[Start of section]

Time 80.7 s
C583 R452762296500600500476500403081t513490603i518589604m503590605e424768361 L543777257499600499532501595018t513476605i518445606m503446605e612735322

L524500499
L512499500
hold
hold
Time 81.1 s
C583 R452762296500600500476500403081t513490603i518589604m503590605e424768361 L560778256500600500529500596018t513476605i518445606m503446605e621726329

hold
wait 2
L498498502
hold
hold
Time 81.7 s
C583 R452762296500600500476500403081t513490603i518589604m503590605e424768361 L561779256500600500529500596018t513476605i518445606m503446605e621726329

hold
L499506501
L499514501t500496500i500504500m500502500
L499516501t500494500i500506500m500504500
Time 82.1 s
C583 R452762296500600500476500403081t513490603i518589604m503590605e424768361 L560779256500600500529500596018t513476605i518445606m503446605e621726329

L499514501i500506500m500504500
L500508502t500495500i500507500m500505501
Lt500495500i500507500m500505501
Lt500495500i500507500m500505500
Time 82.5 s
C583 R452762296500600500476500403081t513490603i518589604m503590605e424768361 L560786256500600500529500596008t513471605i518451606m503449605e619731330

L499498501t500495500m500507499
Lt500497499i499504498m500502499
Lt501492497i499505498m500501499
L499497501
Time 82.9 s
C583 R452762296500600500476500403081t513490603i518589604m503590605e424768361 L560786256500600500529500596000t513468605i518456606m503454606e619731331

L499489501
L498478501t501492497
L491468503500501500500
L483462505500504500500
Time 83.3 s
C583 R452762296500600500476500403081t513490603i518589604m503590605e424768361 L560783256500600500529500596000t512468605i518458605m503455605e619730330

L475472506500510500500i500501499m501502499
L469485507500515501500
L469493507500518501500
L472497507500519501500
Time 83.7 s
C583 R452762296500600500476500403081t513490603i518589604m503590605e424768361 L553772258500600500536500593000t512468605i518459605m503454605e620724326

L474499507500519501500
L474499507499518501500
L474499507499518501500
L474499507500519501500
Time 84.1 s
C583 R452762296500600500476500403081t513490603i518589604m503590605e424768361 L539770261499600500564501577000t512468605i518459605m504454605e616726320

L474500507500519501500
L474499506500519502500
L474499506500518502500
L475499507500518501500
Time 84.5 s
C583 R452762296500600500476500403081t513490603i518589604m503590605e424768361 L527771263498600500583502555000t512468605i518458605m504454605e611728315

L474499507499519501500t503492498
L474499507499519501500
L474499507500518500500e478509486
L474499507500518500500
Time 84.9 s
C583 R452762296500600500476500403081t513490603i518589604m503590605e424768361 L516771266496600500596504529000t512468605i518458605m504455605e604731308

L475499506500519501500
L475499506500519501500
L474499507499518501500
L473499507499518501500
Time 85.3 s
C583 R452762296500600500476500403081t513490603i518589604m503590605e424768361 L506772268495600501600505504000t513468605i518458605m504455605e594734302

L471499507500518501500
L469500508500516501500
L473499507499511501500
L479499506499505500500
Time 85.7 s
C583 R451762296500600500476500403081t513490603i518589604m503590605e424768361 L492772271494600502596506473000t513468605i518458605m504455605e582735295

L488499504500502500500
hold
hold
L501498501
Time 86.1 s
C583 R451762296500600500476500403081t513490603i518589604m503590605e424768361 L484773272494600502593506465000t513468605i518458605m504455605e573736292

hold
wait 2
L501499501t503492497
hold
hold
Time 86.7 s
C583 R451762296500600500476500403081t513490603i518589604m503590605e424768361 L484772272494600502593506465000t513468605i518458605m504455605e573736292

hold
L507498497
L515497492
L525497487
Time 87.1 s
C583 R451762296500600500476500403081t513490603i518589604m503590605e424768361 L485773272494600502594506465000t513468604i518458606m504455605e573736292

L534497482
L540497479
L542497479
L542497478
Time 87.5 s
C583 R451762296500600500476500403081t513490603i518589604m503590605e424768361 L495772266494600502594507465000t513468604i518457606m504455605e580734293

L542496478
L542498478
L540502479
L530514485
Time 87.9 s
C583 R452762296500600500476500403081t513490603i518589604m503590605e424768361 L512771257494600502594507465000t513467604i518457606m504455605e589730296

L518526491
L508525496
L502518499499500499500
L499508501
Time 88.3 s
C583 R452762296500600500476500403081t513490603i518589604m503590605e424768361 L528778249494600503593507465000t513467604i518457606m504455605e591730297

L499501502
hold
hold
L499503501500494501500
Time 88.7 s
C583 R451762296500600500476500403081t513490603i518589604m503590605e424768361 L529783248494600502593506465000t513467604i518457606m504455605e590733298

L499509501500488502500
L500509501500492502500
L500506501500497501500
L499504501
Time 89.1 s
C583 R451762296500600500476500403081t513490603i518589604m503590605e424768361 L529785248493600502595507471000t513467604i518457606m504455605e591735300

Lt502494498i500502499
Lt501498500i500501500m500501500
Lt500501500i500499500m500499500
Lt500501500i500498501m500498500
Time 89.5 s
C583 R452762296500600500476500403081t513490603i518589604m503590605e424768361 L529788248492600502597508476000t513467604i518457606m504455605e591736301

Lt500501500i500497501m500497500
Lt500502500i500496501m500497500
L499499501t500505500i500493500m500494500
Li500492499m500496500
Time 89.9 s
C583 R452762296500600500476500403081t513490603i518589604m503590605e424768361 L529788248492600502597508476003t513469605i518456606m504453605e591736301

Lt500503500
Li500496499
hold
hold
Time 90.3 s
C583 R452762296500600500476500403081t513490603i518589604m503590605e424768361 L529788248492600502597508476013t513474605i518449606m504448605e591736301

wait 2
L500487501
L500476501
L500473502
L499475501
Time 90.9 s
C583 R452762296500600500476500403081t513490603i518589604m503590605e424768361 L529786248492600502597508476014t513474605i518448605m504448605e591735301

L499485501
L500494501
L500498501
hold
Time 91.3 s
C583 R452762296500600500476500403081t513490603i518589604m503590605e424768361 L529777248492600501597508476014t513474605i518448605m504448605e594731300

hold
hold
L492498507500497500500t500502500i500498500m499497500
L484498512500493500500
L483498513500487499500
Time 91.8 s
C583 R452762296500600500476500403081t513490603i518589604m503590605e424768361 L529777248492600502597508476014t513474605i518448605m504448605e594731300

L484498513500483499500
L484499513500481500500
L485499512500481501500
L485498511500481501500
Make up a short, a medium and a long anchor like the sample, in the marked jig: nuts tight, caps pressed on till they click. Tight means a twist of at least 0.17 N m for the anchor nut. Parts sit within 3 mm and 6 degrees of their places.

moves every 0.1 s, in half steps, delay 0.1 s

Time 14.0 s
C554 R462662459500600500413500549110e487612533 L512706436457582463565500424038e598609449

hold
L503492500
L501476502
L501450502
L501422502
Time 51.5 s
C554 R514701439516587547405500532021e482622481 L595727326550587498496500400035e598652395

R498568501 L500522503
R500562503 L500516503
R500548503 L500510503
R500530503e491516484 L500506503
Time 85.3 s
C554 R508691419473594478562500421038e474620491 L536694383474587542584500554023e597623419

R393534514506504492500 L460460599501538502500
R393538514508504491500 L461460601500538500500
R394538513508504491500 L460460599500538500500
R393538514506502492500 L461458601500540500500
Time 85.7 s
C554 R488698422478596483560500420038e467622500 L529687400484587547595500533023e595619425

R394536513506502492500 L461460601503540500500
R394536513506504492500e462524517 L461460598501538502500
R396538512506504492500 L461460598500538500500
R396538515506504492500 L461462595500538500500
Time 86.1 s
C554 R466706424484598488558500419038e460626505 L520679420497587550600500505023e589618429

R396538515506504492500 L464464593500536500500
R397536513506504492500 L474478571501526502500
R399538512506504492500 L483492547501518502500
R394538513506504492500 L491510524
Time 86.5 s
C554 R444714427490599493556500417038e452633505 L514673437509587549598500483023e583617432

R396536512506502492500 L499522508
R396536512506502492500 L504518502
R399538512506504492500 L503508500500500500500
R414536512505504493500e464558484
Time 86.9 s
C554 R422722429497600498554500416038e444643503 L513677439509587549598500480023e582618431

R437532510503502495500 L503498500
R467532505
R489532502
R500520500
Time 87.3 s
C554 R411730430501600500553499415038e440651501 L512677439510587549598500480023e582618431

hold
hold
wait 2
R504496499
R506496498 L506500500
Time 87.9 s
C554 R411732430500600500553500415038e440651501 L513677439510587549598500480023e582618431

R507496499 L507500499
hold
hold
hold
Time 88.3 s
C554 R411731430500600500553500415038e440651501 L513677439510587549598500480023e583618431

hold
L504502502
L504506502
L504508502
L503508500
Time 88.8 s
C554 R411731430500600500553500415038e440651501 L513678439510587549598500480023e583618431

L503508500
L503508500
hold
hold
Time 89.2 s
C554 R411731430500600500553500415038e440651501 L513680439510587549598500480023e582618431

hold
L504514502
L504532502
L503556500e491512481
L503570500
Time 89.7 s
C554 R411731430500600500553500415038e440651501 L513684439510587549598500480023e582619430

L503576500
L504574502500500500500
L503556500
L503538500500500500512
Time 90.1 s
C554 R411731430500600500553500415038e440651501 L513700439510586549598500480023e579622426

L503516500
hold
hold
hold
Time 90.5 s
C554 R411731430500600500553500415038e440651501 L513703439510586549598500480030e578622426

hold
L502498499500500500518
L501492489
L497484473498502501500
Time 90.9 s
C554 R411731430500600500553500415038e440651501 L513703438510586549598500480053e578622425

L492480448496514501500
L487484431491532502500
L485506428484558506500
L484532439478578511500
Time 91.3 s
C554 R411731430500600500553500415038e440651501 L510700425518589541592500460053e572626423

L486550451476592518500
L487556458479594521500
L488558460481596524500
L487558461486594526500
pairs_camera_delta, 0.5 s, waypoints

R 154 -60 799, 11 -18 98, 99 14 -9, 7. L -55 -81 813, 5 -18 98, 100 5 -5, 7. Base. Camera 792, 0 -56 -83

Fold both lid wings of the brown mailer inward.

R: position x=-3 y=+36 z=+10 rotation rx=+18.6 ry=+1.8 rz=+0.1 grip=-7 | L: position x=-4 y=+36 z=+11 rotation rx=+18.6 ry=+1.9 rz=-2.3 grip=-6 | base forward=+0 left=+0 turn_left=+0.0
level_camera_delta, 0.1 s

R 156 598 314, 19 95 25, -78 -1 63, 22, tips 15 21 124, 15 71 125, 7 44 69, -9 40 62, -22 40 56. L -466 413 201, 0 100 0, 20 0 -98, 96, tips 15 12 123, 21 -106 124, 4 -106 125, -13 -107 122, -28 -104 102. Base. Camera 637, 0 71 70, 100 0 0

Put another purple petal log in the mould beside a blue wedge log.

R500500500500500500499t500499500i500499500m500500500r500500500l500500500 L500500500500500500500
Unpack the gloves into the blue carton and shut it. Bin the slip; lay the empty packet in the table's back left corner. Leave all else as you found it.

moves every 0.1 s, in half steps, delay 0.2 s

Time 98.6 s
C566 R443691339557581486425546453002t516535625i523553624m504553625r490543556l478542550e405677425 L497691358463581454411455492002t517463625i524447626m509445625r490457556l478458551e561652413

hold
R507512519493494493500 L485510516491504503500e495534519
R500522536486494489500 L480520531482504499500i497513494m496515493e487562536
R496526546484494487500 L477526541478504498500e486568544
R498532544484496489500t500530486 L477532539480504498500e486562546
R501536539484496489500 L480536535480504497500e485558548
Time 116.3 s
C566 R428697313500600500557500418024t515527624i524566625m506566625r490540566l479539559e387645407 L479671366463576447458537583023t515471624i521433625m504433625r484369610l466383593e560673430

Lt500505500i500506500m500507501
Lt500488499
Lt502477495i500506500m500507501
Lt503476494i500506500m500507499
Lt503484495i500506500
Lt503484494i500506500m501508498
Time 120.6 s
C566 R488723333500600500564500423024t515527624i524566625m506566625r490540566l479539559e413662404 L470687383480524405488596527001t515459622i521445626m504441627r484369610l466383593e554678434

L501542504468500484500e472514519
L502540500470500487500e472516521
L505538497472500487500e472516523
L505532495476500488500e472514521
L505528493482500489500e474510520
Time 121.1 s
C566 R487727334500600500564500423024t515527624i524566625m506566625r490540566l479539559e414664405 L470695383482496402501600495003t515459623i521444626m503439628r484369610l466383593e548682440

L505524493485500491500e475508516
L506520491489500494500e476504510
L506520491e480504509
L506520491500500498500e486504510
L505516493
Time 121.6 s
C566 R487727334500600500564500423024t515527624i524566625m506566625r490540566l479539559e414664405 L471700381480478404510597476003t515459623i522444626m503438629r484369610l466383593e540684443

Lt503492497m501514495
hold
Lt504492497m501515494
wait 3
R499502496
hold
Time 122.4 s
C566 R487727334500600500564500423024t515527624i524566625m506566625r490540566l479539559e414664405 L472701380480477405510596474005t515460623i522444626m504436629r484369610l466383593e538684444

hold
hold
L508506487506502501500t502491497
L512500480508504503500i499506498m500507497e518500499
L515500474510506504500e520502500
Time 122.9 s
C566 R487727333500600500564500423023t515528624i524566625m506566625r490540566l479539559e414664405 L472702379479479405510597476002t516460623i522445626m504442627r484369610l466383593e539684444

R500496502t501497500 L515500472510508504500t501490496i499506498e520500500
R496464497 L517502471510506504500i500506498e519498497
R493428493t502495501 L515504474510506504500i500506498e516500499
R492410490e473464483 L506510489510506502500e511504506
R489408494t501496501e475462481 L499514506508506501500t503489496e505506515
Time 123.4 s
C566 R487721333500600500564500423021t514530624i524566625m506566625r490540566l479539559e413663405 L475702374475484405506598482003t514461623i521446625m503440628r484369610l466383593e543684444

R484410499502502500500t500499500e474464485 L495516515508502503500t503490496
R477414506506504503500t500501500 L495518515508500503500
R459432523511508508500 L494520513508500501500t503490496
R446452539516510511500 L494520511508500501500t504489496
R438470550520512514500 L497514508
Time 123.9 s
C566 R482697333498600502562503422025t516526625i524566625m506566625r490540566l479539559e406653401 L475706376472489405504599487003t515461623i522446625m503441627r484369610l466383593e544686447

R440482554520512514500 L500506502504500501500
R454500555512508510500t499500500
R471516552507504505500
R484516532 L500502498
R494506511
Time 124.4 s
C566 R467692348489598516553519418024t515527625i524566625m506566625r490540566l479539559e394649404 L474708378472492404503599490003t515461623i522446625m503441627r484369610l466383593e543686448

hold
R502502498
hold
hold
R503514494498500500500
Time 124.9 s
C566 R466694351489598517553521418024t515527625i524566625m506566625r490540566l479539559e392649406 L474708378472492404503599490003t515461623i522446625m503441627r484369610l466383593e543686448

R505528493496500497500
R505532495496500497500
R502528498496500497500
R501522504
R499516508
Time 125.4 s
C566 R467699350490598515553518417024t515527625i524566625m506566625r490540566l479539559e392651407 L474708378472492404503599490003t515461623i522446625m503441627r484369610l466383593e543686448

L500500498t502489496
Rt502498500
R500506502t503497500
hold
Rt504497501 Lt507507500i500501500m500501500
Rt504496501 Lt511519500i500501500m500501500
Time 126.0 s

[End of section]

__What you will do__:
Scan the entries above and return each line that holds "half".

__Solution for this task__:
moves every 0.1 s, in half steps, delay 0.1 s
moves every 0.1 s, in half steps, delay 0.2 s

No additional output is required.